As such NSX configuration is very specific to individual needs and having a fixed set of steps is not practical. But for lab / learning purposes one can go through below steps to get a working NSX-T 3.0 setup with edge cluster and Tier gateways (Both T0, T1) which talk to ToR using BGP.

Pre-requisites

1. Following values / pre-requisites are required before we can go ahead with the NSX-T 3.0 setup with BGP peering with ToR switches:
   • NTP for the setup
   • DNS to resolve various FQDN for the setup
   • NSX-T, vCenter, ESXi licenses
   • ESXi hosts IP, FQDN, Management VLAN, vMotion VLAN, Shared storage/vSAN
   • vCenter IP, FQDN, VLAN
   • NSX-T manager management IP
   • VLAN for Host VTEP communication - Needs DHCP
   • VLAN for Edge VTEP communication
   • VLAN for left ToR Edge Uplink (North-South)
   • VLAN for right ToR Edge Uplink (North-South)
   • Two IPs for edge in management VLAN with DNS entries
   • Two IPs per edge (4 for 2 edges) in edge VTEP communication VLAN
   • Two IPs per edge (one in left ToR Edge uplink VLAN and other in right ToR Edge uplink VLAN)
   • BGP configuration on both left and right ToR in respective uplink VLANs

Example values used for below steps

1. For example in below steps we are going to use below values

   NTP

   time.google.com

   DNS

   10.1.1.2 #A bind DNS specifically setup for rnd.com for lab experiments with 10.1.1.2 IP address Refer Configuring basic DNS service with bind. This DNS has named.conf and rnd.com.forward files as listed in below article.

   ESXi hosts IPs

   10.1.1.11 to 10.1.1.14

   ESXi hosts FQDN

   esxi01.rnd.com to esxi04.rnd.com

   Management VLAN

   201 - 10.1.1.0/24

   vMotion VLAN

   202 - 10.1.2.0/24. ESXi hosts will use IPs 10.1.2.11 to 10.1.2.14 in this VLAN for vMotion.

   Shared storage

   Created NFS at 10.1.1.41 using CentOS 7.x Cloudstack 4.11 Setup NFS for secondary and primary (if no central storage) storage

   vCenter Details

   IP: 10.1.1.3, FQDN: vcenter.rnd.com, VLAN:201 Management VLAN

   NSX-T maanger management IP

   10.1.1.4, FQDN: nsxt.rnd.com

   VLAN for Host VTEP communication

   VLAN 203 - 10.1.3.0/24. For this we can setup DHCP by adding a Linux machine with DHCP service to the network. Or we can setup DHCP service on ToR switches. Refer: Configure DHCP server on Cisco router

   VLAN for Edge VTEP communication

   VLAN 204 - 10.1.4.0/24

   VLAN for left ToR Edge Uplink (North-South)

   VLAN 205 - 10.1.5.0/24

   VLAN for right ToR Edge Uplink (North-South)

   VLAN 206 - 10.1.6.0/24

   Two IPs for edge in management VLAN with DNS entries

   edge01.rnd.com ( 10.1.1.21) and edge02.rnd.com (10.1.1.22)

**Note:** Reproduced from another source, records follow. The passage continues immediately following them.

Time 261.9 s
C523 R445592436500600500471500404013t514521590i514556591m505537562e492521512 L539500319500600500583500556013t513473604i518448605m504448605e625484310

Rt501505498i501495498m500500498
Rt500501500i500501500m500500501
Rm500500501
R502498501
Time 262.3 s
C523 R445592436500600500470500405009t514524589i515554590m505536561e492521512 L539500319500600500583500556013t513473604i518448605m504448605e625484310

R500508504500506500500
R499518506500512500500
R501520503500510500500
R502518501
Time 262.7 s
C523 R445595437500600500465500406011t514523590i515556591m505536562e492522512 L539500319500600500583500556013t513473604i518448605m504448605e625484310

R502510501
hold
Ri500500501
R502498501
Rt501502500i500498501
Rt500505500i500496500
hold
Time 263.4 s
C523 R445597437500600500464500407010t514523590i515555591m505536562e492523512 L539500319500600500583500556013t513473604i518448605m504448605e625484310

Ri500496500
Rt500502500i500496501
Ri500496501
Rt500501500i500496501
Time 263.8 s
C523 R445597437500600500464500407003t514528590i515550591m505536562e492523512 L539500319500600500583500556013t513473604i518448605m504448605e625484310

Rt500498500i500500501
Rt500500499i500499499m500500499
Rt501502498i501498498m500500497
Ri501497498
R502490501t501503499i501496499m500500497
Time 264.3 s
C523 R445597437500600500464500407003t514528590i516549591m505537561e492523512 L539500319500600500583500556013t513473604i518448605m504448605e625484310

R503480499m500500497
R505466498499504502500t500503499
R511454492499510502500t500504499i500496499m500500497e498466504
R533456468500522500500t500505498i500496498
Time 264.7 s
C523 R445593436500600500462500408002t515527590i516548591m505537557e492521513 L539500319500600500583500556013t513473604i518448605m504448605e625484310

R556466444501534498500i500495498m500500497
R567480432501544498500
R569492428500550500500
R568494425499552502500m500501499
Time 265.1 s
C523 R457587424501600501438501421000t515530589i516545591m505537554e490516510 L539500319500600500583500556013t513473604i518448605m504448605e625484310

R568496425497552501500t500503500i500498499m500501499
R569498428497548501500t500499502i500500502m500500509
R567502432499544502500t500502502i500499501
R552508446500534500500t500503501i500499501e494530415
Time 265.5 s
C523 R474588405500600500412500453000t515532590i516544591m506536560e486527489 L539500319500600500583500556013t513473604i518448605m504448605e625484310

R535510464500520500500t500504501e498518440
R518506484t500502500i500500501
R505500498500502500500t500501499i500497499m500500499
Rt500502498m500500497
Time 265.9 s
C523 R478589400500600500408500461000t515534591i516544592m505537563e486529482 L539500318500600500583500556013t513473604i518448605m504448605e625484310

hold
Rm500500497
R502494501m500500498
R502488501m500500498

   Two IPs per edge (4 for 2 edges) in edge VTEP communication VLAN

   10.1.4.11/24 to 10.1.4.14/24

   Two IPs per edge (one in left ToR Edge uplink VLAN and other in right ToR Edge uplink VLAN)

   10.1.5.2/24, 10.1.5.3/24, 10.1.6.2/24 and 10.1.6.3/24

   BGP configuration on both left and right ToR in respective uplink VLANs

   For this please refer to sample single CSRV1000 router configuration given below.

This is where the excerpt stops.